Interestingly the Buddha doesn't give a lot of tools for strengthening these positive mind states or solving the negative ones in this text: his main advice is to be aware. To notice. And there is more power in knowing that I think we can quite understand. That is the mail tool here.

Is desire present now? Sometimes it is, sometimes it isn't. Knowing this directly is a game changer. Are joy and ease present? Can I feel them, tune in be joy and ease as least for this moment?

So I don't know what should happen in Israel and Gaza now. Should the people who committed horrible acts on both sides be found and punished? Forgiven? How does any peace move forward. I don't know that.

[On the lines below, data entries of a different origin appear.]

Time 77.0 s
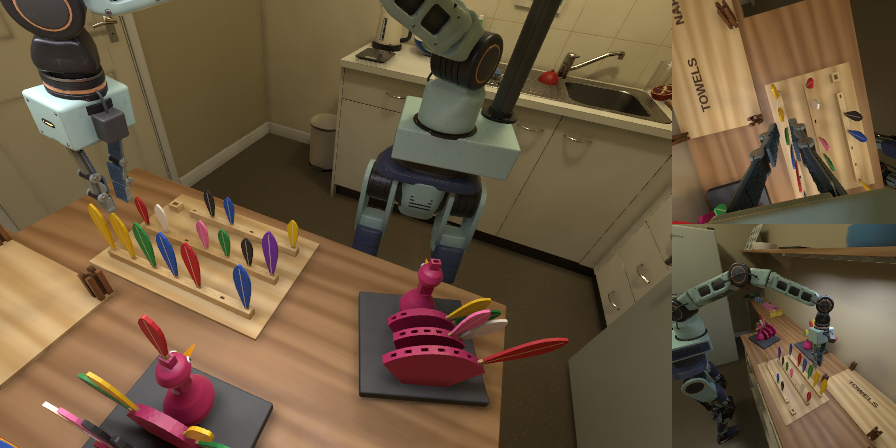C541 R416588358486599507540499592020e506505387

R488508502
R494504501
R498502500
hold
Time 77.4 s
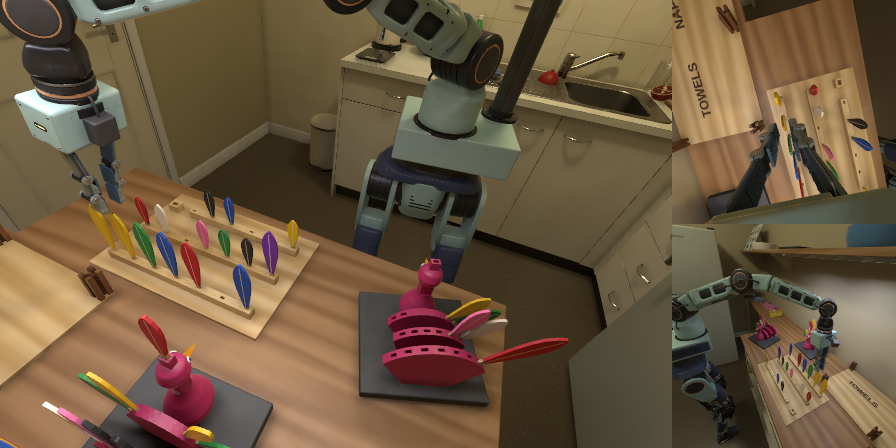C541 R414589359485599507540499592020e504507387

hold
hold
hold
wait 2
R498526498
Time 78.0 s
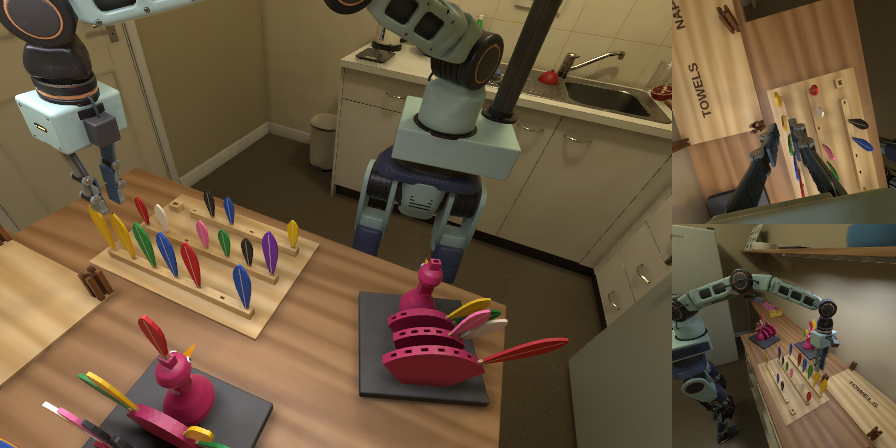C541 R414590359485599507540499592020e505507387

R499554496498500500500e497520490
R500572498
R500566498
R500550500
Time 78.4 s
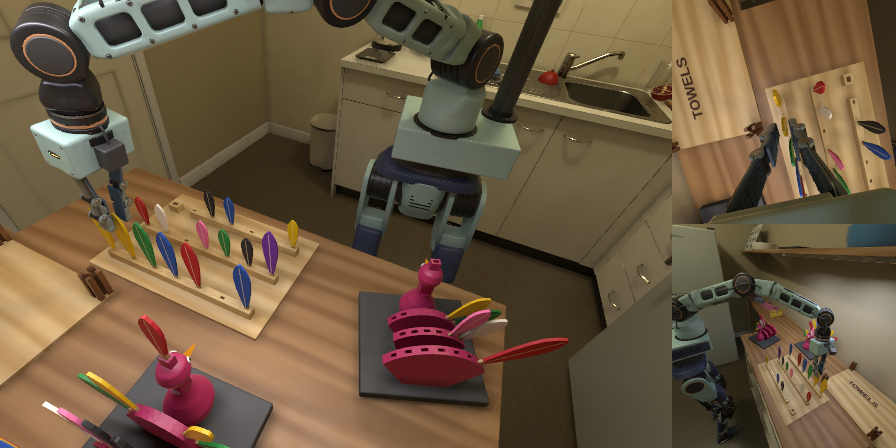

But I do know that for our practice to be real it has to be more than just calming down, deeper understandings, and deeper change, and much humility about our blindness and limitation are need - but at the same time don't underestimate calming down - it is utterly essential. Here's a quote from the Black scholar and trauma specialist Resmaa Menakem

Few skills are more essential than the ability to settle your body. If you can settle your body, you are more likely to be calm, alert, and fully present, no matter what is going on around you. A settled body enables you to harmonize and connect with other bodies around you, while encouraging those bodies to settle as well. Gather together a large group of unsettled bodies—or assemble a group of bodies and then unsettle them—and you get a mob or a riot. But bring a large group of settled bodies together and you have a potential movement—and a potential force for tremendous good in the world. A calm settled body is the foundation for health, for healing, for helping others, and for changing the world.